Mercouri Kanatzidis has been elected a member of the American Academy of Arts and Sciences

Mercouri G. Kanatzidis

Mercouri Kanatzidis has been elected a member of the American Academy of Arts and Sciences, one of the nation’s oldest and most prestigious honorary societies. He is the Charles E. and Emma H. Morrison Professor in the department of chemistry in the Weinberg College of Arts and Sciences. He has a joint appointment at Argonne National Laboratory.

When announcing this year’s new members, Academy President David W. Oxtoby said, “With the election of these members, the academy is honoring excellence, innovation and leadership and recognizing a broad array of stellar accomplishments. We hope every new member celebrates this achievement and joins our work advancing the common good.”

The academy was founded in 1780 by John Adams, James Bowdoin and others who believed the new republic should honor exceptionally accomplished individuals and engage them in advancing the public good.

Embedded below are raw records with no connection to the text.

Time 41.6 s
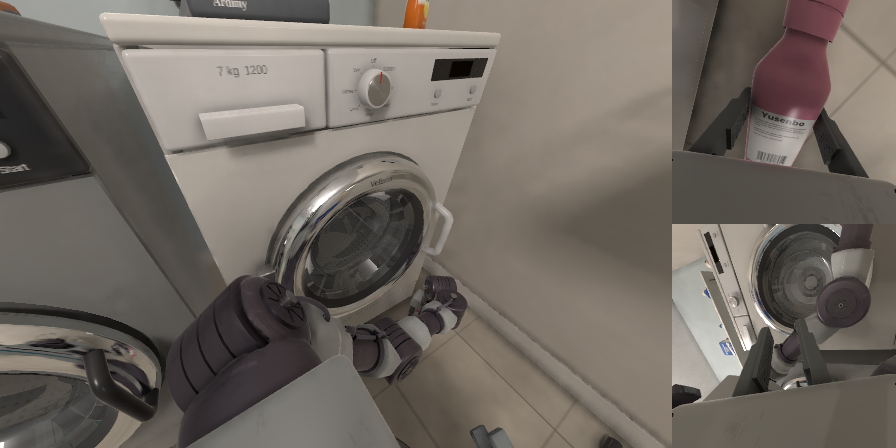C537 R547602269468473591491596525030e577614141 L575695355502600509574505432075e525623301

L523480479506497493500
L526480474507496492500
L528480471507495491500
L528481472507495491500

The academy’s dual mission remains essentially the same 240 years later with honorees from increasingly diverse fields and with the work now focused on the arts and humanities, democracy and justice, education, global affairs and science.

Kanatzidis’ research focuses on solid-state chemistry, the science of synthesis for chalcogenides and intermetallics materials, the advancement of thermoelectric materials and their applications. He made seminal contributions in hybrid perovskite materials for solar cells and hard radiation detectors.

He invented chalcogels, a class of materials built like a sponge with the ability to soak up radionuclides and heavy metals from wastewater. Kanatzidis is the founder of Actinia, a startup company developing cutting-edge radiation detector materials for common imaging techniques used in medicine as well as security and testing.